In the sad silence that followed, Matthias decided to lighten the mood of the proceedings a little. He slapped his paw down on the table.
”Well then, Mordalfus you old twig, I suppose you've been sitting here twiddling your paws while we've been away. Tell me, how did you manage to keep busy?”
The Abbot chuckled. ”Oh, we managed, I suppose. However, I'll let Cornflower tell you about that.”
Cornflower took her paw from around Mattimeo's shoulder for the first time that day. She stood up and grinned mischievously.
”Hmmm, it was as dull as ditchwater without our warriors and young ones about. Then one fine day we had a visit from some birds. Let me tell you about it. . . .”
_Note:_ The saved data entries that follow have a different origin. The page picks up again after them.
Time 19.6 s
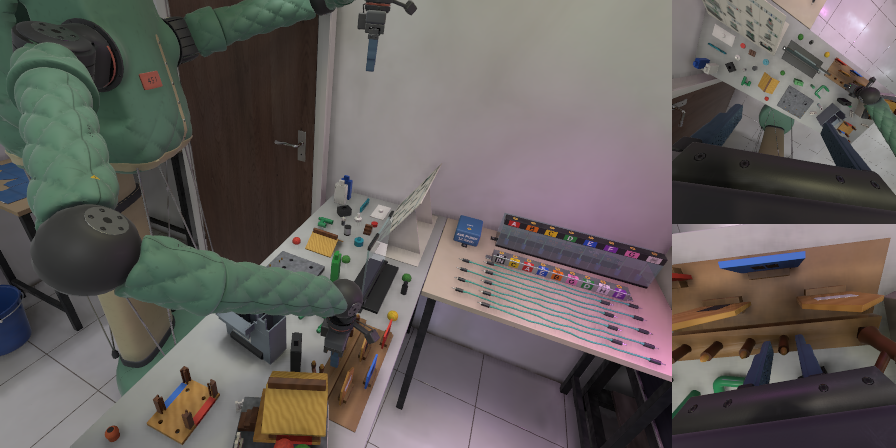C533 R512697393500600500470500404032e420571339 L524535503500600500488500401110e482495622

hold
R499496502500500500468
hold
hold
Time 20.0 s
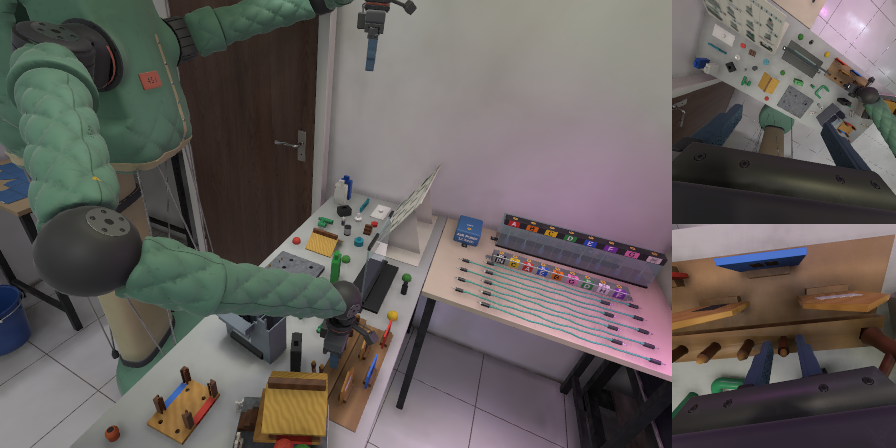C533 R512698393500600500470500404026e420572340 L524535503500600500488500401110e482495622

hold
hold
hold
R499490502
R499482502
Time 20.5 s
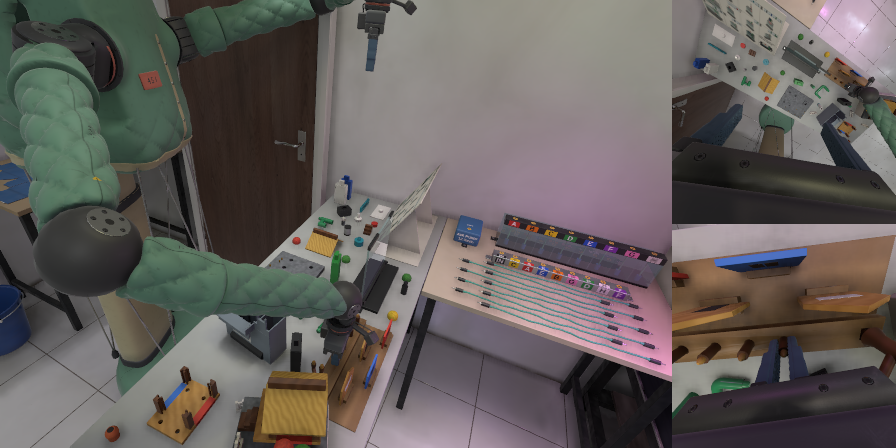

They listened spellbound, fuming with indignity at the thought of baby Rollo being held hostage, cheering for Sister May and her drugged strawberries, laughing aloud at the warrior ghost mouse and the terror it caused among the rooks, and finally applauding Constance and Stryk Redkite at the final struggle.
Mattimeo picked up his father's sword and offered it to Cornflower.
437.
”Here, Mum, you should be the Champion of Red-wall!”